Terungkap, Rekaman Video Anak Pejabat Pajak Aniaya Putra Pengurus GP Anshor Beredar

JAKARTA, KALIMANTANLIVE.COM – Perbuatan anak pejabat Ditjen Pajak Kemenkeu Mario Dandy Satriyo, yang menganiaya putra pengurus GP Anshor mengegerkan jagat maya. Bagaimana tidak, cara Mario menganiaya David dinilai sangat sadis dan tidak berprikemanusiaan

Bahkan, Menko Polhukam Mahfud MD menegaskan, tak ada jalan damai dari negara terhadap kekerasan yang dilakukan oleh Mario Dandy Satriyo.

“Sudah ditangkap, tidak ada damai. Begini ya, kalau di dalam hukum pidana itu tidak ada damai. Kalau perdata damai. Kalau hukum pidana itu penjahat itu berhadapan dengan negara, bukan berhadapan dengan korban,” ujar Mahfud dalam keterangannya, Jumat (24/2).

# Baca Juga :Anak Pejabat Pajak Aniaya Putra Pengurus GP Ansor, Terancam 5 Tahun, Menkeu Sri Mulyani Mengecam

# Baca Juga :Aniaya Dua Santri, Ustadz Magang Jadi tersangka, Polisi Gunakan UU Perlindungan Anak

Mahfud mengatakan, meski korban nantinya memaafkan perlakuan Mario Dandy, negara tetap akan membawa Mario ke pengadilan. Mahfud mengatakan, jaksa penuntut umum akan menuntut perbuatan Mario Dandy di hadapan majelis hakim.

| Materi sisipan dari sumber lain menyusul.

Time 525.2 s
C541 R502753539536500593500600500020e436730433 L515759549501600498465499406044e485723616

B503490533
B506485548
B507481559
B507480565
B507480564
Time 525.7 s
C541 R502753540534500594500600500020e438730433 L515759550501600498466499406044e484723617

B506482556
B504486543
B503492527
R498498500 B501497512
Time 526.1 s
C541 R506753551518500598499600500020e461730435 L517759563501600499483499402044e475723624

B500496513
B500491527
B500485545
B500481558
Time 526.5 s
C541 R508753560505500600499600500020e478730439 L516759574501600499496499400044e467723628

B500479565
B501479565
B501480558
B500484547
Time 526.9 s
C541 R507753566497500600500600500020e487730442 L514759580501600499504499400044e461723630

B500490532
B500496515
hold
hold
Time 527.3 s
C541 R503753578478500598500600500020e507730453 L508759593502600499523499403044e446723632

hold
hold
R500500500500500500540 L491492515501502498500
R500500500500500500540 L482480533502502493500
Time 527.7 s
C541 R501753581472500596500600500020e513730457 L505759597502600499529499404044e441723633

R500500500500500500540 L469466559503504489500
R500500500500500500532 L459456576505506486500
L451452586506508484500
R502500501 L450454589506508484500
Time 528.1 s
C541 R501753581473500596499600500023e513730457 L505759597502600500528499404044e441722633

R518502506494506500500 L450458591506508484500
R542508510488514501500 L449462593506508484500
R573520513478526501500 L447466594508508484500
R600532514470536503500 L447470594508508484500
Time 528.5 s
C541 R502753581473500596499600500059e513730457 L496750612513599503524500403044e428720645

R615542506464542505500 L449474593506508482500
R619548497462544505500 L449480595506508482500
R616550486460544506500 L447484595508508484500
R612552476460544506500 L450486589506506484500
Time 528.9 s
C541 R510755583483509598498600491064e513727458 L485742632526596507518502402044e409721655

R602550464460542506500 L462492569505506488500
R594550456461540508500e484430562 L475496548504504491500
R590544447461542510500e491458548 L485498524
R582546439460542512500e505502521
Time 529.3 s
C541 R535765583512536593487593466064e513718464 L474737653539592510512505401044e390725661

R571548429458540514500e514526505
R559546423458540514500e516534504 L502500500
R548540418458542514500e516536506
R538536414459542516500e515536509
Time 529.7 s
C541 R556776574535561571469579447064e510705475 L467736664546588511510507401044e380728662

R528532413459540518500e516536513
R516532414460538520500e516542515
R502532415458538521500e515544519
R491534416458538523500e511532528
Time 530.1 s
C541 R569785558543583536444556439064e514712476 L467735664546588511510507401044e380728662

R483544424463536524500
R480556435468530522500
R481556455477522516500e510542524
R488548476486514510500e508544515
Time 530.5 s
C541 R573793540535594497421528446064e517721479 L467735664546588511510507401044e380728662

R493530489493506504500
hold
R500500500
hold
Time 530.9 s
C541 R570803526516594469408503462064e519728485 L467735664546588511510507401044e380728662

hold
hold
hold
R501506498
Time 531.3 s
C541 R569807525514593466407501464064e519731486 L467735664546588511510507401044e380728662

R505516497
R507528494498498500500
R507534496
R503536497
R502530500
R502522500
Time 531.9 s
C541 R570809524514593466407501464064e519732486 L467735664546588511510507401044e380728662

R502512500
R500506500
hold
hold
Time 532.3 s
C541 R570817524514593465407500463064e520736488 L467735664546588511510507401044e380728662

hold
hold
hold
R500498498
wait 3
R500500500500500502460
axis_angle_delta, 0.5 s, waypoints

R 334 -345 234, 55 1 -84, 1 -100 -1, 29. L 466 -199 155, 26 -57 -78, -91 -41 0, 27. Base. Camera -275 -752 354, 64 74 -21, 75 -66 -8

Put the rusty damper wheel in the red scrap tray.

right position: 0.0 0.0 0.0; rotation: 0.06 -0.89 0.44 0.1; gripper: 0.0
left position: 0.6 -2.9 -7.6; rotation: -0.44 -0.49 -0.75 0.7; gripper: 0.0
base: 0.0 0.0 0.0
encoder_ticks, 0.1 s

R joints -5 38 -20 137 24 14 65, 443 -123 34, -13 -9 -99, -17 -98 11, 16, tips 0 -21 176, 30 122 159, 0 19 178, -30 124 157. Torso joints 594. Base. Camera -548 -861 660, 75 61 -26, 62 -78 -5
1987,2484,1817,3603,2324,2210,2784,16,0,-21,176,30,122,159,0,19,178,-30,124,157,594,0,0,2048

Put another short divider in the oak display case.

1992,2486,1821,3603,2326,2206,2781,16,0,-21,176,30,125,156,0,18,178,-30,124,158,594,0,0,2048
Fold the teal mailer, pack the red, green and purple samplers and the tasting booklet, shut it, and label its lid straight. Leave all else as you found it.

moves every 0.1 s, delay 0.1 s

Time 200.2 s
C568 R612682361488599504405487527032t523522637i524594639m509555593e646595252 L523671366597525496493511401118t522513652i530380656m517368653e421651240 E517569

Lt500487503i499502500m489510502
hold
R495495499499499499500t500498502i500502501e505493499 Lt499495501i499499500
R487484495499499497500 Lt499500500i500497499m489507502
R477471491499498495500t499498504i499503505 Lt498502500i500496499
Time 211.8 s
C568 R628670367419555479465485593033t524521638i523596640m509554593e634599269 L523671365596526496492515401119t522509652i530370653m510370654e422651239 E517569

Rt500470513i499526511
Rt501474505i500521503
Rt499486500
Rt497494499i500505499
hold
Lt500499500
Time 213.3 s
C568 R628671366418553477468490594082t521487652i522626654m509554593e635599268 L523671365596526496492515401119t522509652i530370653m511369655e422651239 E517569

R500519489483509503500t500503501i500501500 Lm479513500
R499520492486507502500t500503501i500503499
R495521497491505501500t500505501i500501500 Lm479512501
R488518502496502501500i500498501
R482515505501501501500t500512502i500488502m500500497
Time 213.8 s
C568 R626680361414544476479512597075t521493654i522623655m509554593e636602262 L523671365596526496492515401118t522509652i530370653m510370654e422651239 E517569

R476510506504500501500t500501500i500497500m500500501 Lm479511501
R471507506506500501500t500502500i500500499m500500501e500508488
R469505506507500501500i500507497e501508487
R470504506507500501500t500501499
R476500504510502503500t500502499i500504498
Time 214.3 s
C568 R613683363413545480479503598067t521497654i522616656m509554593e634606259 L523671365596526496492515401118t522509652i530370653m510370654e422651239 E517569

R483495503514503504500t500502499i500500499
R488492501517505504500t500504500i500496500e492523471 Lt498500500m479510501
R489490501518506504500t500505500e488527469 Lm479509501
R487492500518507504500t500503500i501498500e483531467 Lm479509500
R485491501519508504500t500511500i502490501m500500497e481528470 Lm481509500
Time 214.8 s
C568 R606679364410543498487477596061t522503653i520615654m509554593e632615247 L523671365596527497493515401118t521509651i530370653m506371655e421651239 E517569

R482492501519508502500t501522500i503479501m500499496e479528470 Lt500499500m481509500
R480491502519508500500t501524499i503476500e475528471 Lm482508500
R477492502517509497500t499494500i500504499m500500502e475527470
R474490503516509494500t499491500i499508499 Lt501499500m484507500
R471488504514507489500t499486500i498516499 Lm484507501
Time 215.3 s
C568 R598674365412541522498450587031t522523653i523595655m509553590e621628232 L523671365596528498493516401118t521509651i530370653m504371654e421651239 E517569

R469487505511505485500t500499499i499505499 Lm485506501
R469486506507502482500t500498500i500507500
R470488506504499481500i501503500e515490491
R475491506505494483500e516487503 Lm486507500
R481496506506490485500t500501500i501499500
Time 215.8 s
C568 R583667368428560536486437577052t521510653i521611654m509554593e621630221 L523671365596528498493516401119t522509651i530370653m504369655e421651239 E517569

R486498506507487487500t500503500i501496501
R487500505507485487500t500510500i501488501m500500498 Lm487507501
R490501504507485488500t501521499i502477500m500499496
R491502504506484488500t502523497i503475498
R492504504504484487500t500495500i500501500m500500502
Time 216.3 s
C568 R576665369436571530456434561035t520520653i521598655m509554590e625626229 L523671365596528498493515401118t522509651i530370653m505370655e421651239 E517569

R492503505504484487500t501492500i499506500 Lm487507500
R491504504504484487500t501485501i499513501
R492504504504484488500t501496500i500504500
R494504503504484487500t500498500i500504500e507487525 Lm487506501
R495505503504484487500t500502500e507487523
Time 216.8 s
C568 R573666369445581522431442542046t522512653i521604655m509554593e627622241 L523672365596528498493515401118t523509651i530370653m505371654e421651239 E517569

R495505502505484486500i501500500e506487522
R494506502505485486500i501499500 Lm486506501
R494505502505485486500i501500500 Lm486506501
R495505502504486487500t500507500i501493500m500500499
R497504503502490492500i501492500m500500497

“Oleh sebab itu, kalau ada damai dalam hukum pidana, misalnya saya menempeleng kamu, sudah damai, nggak boleh, saya harus tetap dibawa ke pengadilan oleh negara, oleh jaksa, bukan oleh kamu. ‘Pak saya memaafkan’, tidak bisa dalam hukum pidana. Dalam hukum pidana tidak ada damai, tidak ada maaf. Maaf secara pribadi, damai secara pribadi, tapi negara tetap membawa,” kata Mahfud.

Selain itu, Mahfud juga meminta agar tim penyidik Polri mencari terduga pelaku lain yang turut serta dalam penganiayaan bersama Mario Dandy. Pelaku lain juga harus dijerat untuk mempertanggungjawabkan perbuatannya.